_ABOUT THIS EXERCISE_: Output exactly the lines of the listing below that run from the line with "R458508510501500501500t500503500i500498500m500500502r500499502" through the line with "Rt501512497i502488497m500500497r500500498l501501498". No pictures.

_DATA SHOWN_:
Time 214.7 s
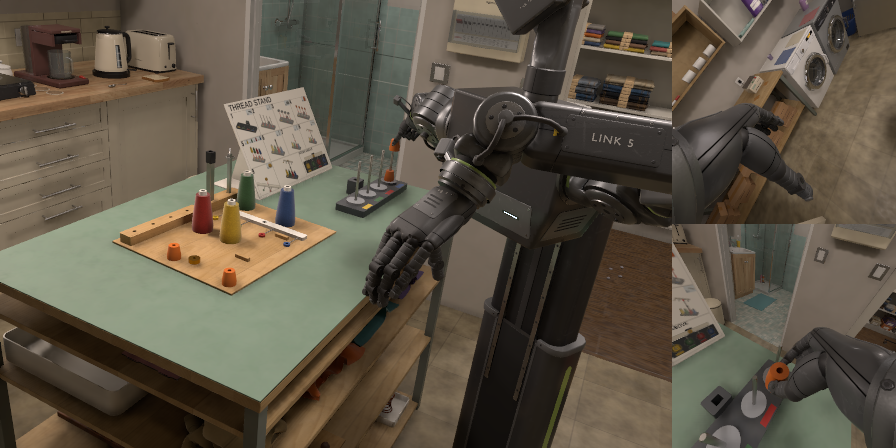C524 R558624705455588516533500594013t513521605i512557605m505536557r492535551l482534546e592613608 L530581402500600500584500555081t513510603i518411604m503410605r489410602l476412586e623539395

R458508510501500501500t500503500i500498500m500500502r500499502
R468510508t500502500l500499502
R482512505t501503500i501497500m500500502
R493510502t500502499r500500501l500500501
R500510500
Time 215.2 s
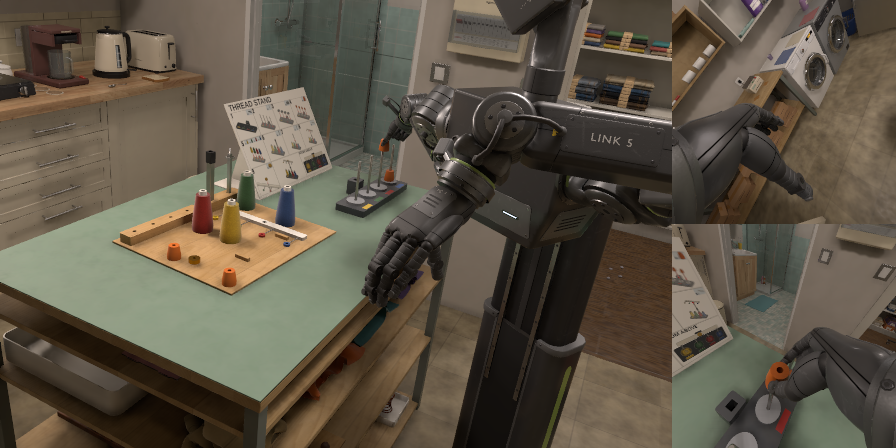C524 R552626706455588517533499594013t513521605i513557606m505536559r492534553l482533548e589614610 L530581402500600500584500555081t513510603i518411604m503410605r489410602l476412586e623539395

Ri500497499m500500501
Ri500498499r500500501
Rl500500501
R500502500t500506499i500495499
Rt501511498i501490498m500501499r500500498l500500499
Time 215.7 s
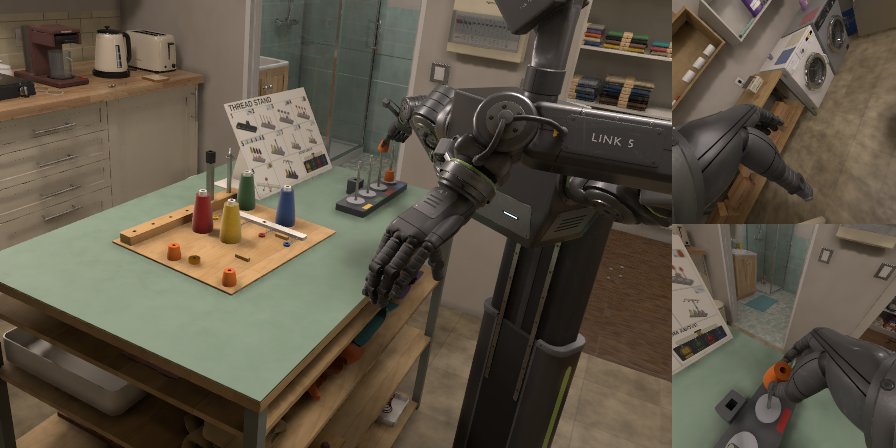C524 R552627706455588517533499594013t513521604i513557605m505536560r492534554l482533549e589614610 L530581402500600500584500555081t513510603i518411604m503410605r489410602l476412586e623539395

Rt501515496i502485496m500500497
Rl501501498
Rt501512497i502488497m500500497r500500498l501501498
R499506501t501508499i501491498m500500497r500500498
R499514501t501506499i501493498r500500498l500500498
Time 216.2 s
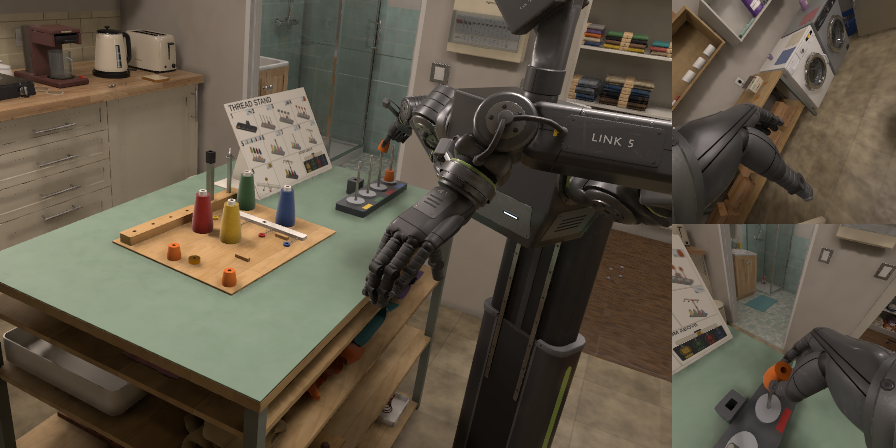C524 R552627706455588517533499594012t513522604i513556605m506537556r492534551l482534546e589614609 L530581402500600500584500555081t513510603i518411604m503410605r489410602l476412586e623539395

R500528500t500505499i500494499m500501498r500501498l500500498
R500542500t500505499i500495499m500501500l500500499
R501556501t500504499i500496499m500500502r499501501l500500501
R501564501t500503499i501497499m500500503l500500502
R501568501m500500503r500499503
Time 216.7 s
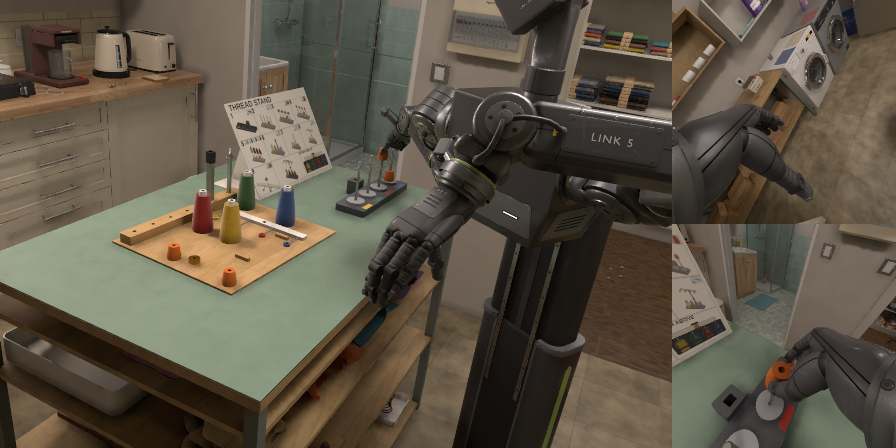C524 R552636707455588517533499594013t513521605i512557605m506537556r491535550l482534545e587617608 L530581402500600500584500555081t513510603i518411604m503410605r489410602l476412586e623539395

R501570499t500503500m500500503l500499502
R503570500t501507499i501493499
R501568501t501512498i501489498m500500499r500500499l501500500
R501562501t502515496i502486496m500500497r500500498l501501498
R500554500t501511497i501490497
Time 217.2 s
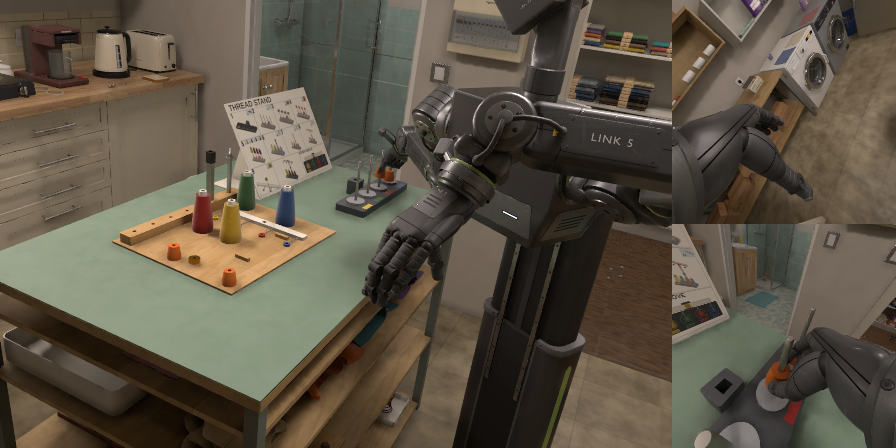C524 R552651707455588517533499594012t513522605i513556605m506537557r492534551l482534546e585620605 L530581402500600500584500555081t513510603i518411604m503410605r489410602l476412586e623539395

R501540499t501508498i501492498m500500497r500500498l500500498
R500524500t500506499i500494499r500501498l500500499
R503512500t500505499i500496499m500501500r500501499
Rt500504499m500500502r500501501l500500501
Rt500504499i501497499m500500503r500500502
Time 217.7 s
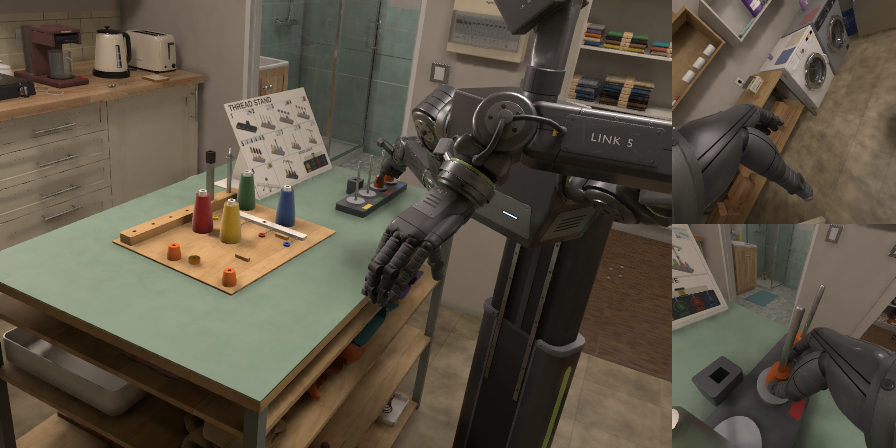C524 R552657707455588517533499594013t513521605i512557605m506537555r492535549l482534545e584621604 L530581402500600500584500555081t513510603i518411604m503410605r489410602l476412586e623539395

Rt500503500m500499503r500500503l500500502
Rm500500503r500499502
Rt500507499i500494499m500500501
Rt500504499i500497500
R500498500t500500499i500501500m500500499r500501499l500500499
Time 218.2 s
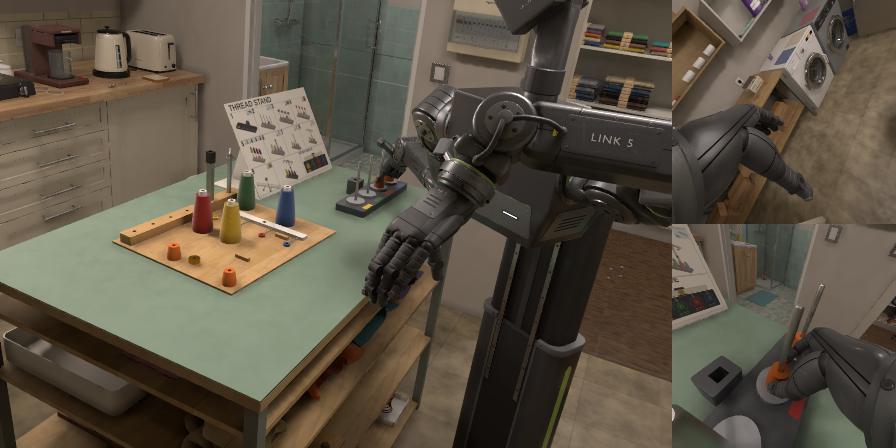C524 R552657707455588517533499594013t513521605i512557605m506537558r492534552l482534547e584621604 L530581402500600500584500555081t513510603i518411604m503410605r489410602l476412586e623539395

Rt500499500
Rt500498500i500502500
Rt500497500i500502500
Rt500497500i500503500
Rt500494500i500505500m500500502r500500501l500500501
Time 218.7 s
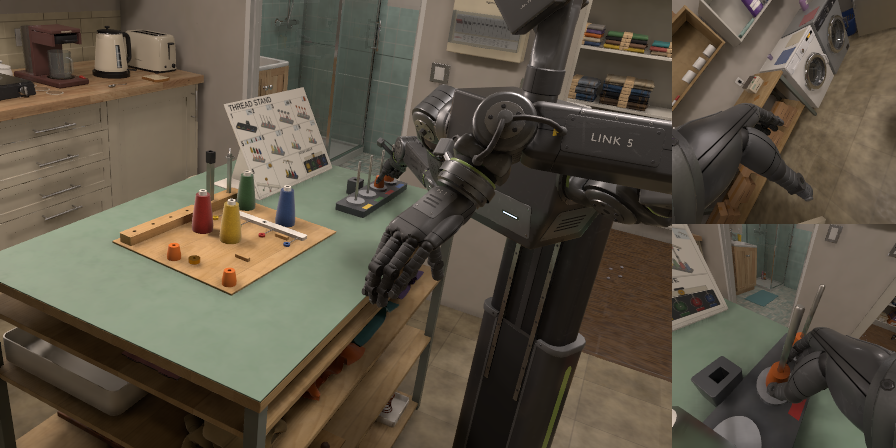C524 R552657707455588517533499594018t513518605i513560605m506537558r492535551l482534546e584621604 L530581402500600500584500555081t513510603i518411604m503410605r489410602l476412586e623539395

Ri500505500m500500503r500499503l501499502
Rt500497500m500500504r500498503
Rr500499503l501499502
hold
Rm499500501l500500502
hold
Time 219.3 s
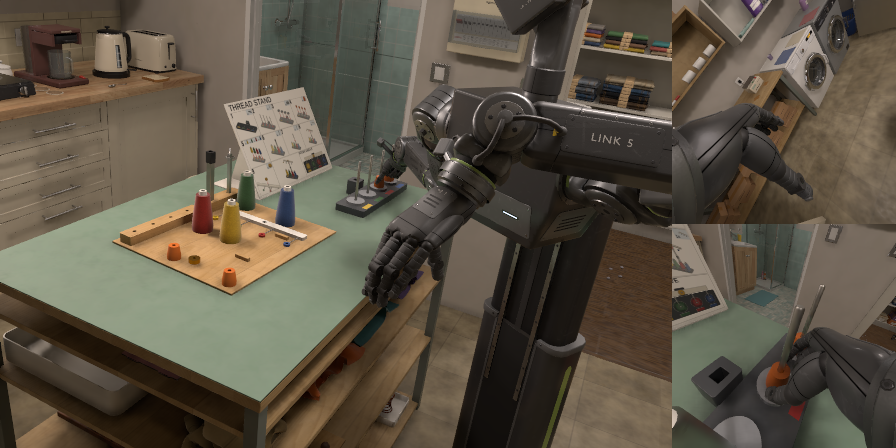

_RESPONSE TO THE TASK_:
R458508510501500501500t500503500i500498500m500500502r500499502
R468510508t500502500l500499502
R482512505t501503500i501497500m500500502
R493510502t500502499r500500501l500500501
R500510500
Time 215.2 s
C524 R552626706455588517533499594013t513521605i513557606m505536559r492534553l482533548e589614610 L530581402500600500584500555081t513510603i518411604m503410605r489410602l476412586e623539395

Ri500497499m500500501
Ri500498499r500500501
Rl500500501
R500502500t500506499i500495499
Rt501511498i501490498m500501499r500500498l500500499
Time 215.7 s
C524 R552627706455588517533499594013t513521604i513557605m505536560r492534554l482533549e589614610 L530581402500600500584500555081t513510603i518411604m503410605r489410602l476412586e623539395

Rt501515496i502485496m500500497
Rl501501498
Rt501512497i502488497m500500497r500500498l501501498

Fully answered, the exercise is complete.